No $D_{\text{train}}$: Model-Agnostic Counterfactual Explanations Using Reinforcement Learning

Machine learning (ML) methods have experienced significant growth in the past decade, yet their practical application in high-impact real-world domains has been hindered by their opacity. When ML methods are responsible for making critical decisions, stakeholders often require insights into how to alter these decisions. Counterfactual explanations (CFEs) have emerged as a solution, offering interpretations of opaque ML models and providing a pathway to transition from one decision to another. However, most existing CFE methods require access to the model's training dataset, few methods can handle multivariate time-series, and none of model-agnostic CFE methods can handle multivariate time-series without training datasets.

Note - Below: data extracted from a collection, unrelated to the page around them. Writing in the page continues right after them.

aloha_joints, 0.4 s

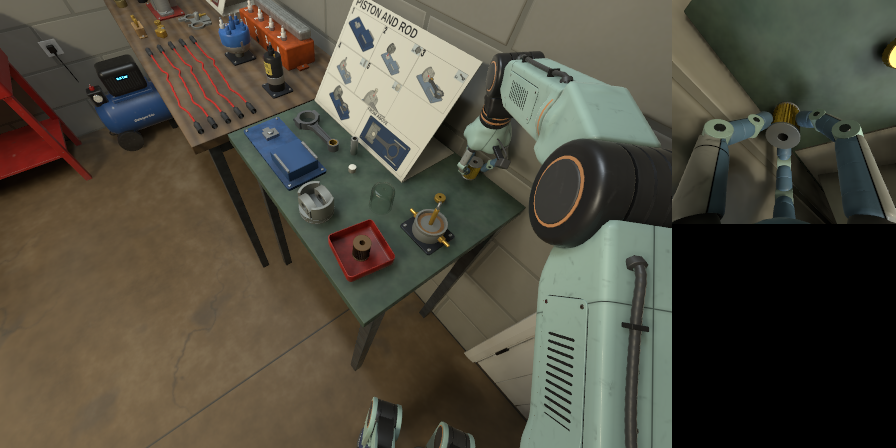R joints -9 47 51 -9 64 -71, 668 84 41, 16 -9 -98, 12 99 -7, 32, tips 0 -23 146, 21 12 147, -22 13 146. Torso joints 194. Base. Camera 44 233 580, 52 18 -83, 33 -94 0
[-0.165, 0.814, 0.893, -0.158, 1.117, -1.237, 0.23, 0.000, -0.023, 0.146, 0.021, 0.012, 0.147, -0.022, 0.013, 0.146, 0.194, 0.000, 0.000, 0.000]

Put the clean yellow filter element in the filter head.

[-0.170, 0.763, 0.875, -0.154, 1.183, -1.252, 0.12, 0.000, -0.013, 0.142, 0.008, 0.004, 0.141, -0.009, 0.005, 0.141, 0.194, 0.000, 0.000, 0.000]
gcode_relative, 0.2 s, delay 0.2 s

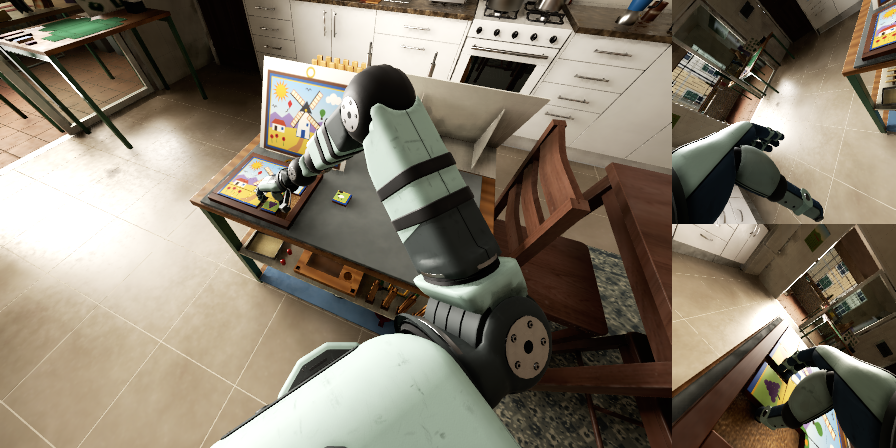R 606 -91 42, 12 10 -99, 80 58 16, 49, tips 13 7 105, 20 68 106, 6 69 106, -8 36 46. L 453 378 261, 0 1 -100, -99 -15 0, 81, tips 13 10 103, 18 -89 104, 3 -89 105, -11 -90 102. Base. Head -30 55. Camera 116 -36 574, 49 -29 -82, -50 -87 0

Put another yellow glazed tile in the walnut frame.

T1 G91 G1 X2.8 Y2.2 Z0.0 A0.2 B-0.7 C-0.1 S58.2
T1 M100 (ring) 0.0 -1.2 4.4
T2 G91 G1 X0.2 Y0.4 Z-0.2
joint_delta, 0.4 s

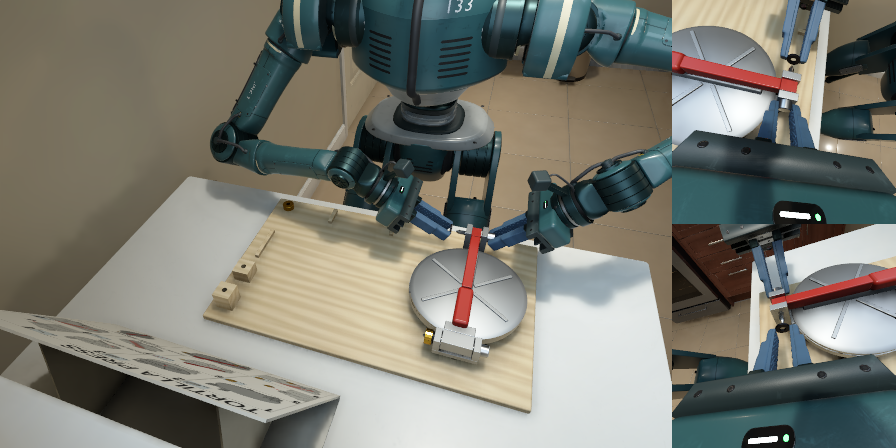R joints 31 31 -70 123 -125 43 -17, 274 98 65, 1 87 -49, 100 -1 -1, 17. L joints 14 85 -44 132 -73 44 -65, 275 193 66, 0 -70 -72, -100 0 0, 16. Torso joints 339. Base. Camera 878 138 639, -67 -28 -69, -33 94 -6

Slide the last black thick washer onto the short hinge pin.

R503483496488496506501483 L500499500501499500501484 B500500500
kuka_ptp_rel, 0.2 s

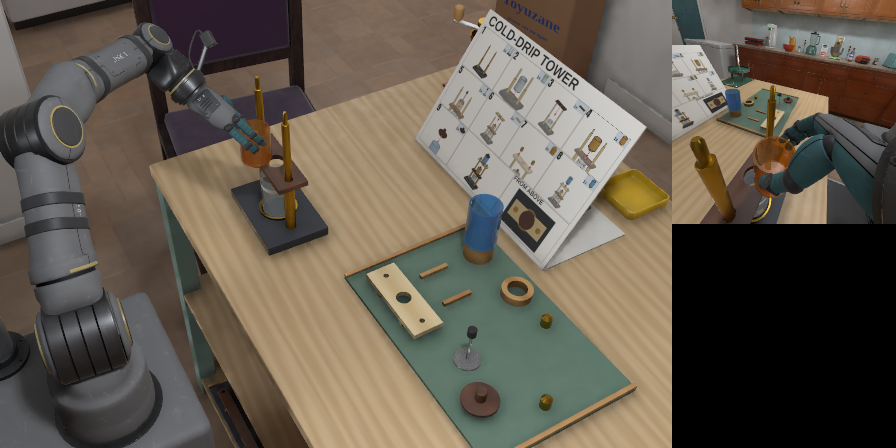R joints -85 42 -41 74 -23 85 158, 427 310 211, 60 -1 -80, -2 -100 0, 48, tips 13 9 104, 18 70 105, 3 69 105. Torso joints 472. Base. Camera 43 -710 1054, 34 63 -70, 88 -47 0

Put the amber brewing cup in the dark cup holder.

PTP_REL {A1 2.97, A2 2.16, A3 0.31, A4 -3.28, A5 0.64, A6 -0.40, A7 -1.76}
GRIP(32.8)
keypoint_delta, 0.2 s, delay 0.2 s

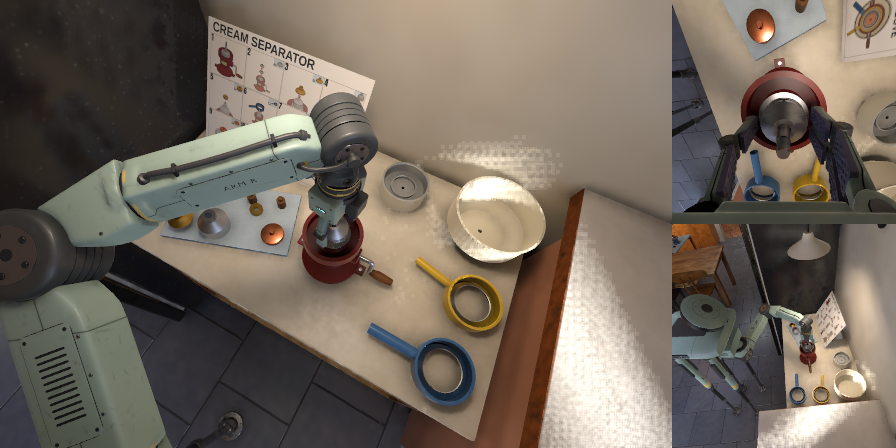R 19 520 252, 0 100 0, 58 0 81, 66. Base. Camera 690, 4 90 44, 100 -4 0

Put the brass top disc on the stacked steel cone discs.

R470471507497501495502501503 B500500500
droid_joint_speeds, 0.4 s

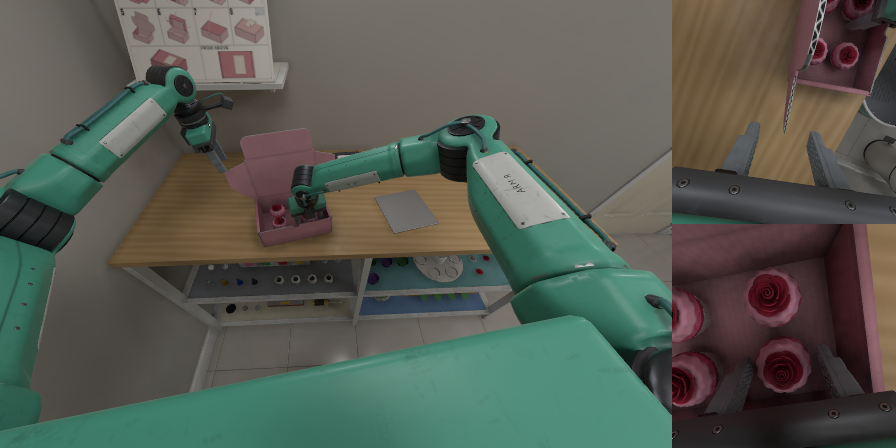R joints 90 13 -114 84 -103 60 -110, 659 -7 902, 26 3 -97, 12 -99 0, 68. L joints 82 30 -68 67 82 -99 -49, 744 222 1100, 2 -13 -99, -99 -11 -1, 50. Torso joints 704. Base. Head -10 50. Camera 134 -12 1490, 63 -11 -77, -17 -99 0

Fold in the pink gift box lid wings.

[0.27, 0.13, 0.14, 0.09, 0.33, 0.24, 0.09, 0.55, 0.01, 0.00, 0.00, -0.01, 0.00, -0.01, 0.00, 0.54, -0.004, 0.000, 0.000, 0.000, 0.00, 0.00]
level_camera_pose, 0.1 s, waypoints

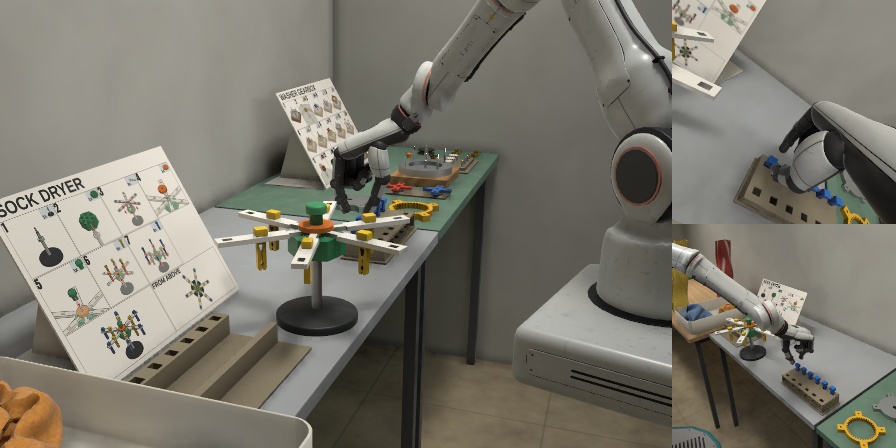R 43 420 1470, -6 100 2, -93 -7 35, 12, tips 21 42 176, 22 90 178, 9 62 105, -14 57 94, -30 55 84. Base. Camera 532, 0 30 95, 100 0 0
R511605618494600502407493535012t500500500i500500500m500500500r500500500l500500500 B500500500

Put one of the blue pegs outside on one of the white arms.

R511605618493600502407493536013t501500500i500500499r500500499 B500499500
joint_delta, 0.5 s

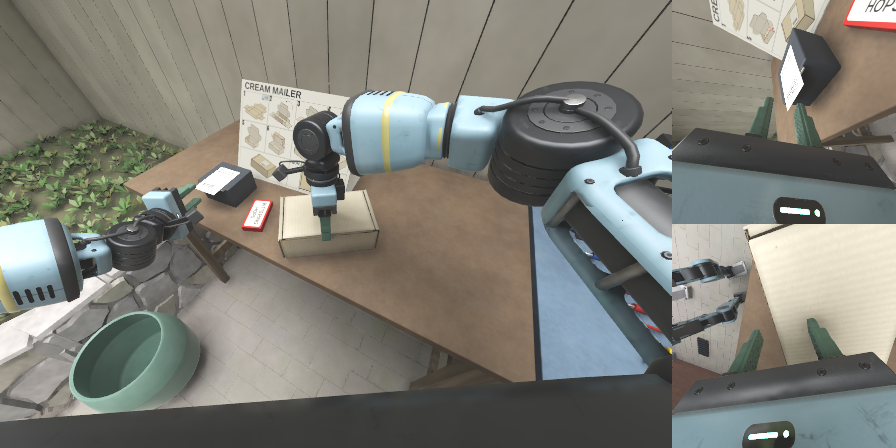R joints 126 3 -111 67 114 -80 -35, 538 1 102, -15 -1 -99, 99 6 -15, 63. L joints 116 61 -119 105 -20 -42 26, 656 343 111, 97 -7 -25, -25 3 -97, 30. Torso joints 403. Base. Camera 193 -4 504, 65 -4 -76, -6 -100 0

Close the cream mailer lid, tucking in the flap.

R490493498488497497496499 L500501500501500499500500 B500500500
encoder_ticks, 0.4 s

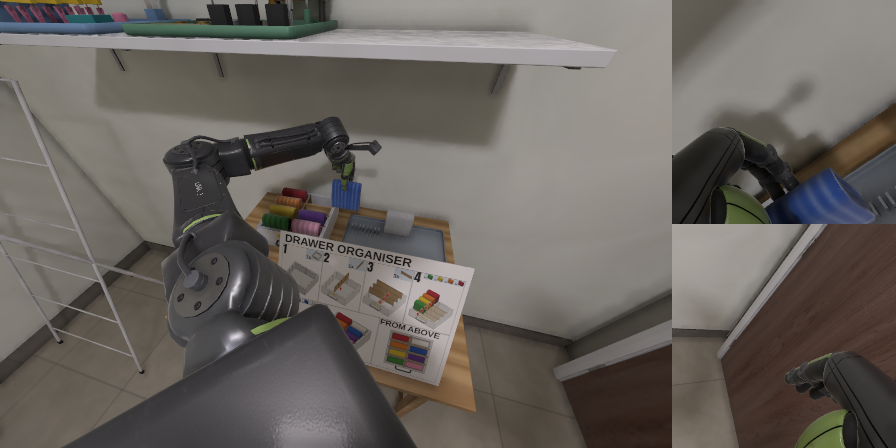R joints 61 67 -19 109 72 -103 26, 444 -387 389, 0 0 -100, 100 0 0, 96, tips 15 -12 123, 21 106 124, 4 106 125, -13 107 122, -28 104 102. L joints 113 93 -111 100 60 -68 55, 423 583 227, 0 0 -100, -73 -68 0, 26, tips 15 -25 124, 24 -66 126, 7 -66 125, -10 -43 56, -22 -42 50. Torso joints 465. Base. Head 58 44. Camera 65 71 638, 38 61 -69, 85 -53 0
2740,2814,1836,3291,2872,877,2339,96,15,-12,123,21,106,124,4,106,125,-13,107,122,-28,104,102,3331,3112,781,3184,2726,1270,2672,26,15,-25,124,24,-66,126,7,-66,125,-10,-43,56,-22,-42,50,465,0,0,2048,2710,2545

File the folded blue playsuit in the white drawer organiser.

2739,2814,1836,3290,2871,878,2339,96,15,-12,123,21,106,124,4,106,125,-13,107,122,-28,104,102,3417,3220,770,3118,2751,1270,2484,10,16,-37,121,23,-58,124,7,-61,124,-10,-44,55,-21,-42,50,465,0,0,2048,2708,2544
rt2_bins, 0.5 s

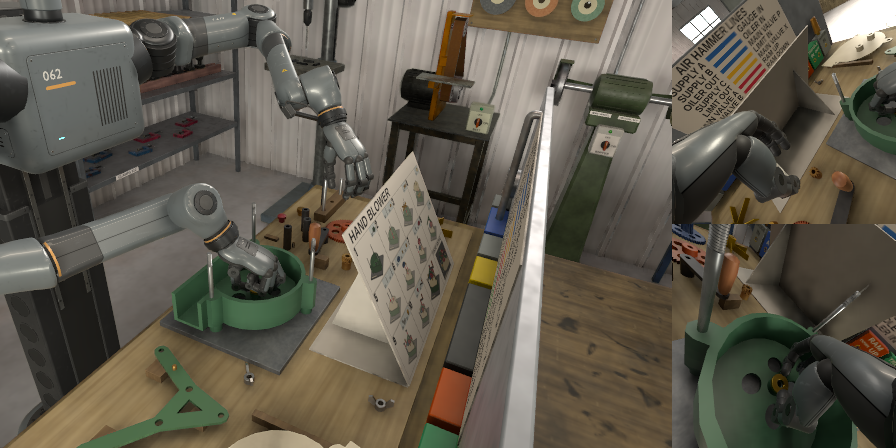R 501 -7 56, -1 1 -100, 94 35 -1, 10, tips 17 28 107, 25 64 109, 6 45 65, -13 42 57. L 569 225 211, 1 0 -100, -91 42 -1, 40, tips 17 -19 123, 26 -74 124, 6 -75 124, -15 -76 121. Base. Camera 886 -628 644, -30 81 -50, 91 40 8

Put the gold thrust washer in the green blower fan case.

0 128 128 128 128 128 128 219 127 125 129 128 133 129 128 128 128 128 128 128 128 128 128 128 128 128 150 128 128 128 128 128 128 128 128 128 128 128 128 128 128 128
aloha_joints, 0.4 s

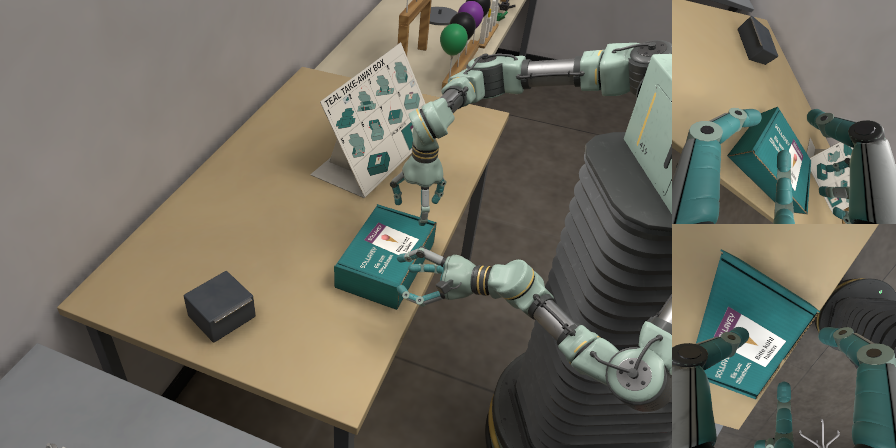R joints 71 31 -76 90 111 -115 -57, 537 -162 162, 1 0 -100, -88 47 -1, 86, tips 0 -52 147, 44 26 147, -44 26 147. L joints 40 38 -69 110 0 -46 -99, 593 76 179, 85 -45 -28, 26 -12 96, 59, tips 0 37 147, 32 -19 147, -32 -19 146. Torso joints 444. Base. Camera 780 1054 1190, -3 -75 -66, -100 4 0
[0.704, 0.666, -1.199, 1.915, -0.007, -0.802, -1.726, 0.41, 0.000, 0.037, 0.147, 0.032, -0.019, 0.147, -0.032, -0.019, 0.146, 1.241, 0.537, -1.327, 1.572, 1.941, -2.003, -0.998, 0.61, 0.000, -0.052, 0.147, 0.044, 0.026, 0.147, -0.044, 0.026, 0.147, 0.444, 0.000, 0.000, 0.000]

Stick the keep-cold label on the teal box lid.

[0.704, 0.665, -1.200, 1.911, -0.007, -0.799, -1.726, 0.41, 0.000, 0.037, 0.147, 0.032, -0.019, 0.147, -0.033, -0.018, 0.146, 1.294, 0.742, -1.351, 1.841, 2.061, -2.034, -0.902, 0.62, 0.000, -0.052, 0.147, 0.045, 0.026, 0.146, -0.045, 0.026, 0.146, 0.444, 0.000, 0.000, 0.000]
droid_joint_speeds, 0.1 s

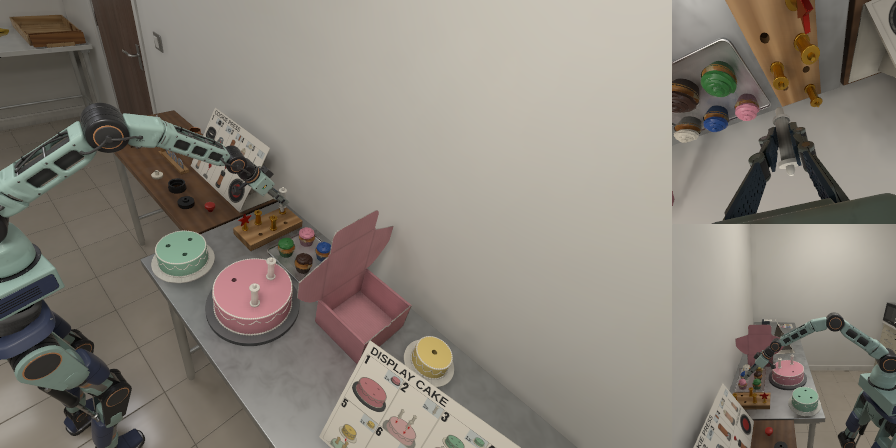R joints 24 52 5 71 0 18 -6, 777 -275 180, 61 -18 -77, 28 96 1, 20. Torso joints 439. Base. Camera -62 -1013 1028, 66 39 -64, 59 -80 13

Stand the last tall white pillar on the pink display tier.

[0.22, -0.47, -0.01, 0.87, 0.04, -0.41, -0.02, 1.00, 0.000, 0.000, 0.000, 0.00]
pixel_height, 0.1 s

These limitations can be formidable in many scenarios. In this paper, we present NTD-CFE, a novel model-agnostic CFE method based on reinforcement learning (RL) that generates CFEs when training datasets are unavailable. NTD-CFE is suitable for both static and multivariate time-series datasets with continuous and discrete features. NTD-CFE reduces the CFE search space from a multivariate time-series domain to a lower dimensional space and addresses the problem using RL. Users have the flexibility to specify non-actionable, immutable, and preferred features, as well as causal constraints. We demonstrate the performance of NTD-CFE against four baselines on several datasets and find that, despite not having access to a training dataset, NTD-CFE finds CFEs that make significantly fewer and significantly smaller changes to the input time-series. These properties make CFEs more actionable, as the magnitude of change required to alter an outcome is vastly reduced. The code is available in the supplementary material.